Je comprends pourquoi Quentin Dupieux conclut son film sur cette question : elle résume parfaitement l'ineptie de Wrong Cops. Dans la scène que je viens de citer, cette ineptie crée une situation burlesque (Ray Wise ne sait plus ce qu'il doit faire de sa main) qui place le film très haut. Ce niveau n'est pas atteint dans les sketchs précédents, sans doute parce que Dupieux joue trop sur l'esthétique du film Z, privilégiant ce qu’il y a de plus laid (Mark Dunham en slip filmé en contre plongée, la poitrine immonde d’une femme-flic ouverte, comme sur l’affiche), au détriment de tout effort écriture. Le film s’ouvre donc trop tardivement au burlesque pur et ne le fait jaillir, avant le sommet final, que par éclats: lorsqu’Eric Wareheim imite une séance d’aérobic au début ou lorsqu’Eric Judor lève l’index au rythme de ses beats.
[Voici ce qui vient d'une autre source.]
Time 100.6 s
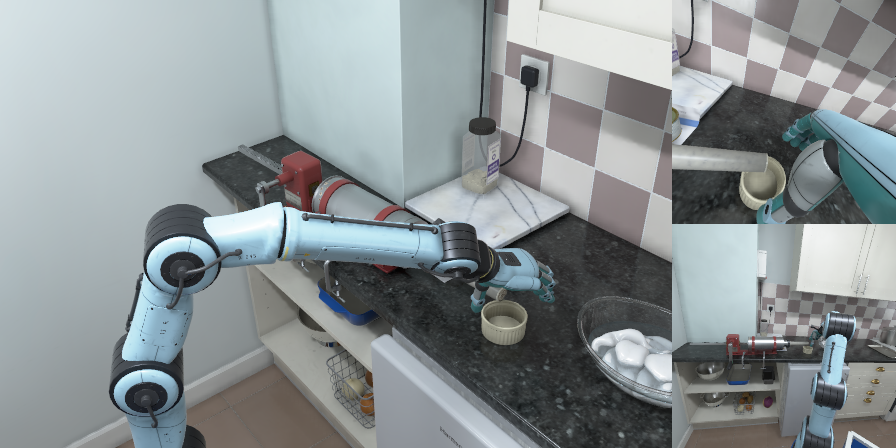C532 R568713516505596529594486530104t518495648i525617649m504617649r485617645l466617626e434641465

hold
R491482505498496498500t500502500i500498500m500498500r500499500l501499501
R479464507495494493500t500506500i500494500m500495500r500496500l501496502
Mais ces scènes me suffisent largement parce que j'ai l'impression que l'ambition d'un comique pur a presque disparu du cinéma contemporain: un grand acteur comique comme Ben Stiller s'est perdu récemment dans une comédie sentimentale dont le scénario est aussi inepte que celui Wrong cops, mais qui nous a été vendue sérieusement, avec ce qu'il faut de beaux paysages et de quête personnelle pour "donner du sens". Les paysages, la quête personnelle, l'amour, les demeurés de Wrong Cops n'en ont rien à foutre, ils préfèrent regarder des seins, refourguer des rats bourrés d'herbe, creuser des trous dans leur jardin, composer des beats. Isolés dans leurs bulles, ils n'existent que pour faire rire. Tant mieux.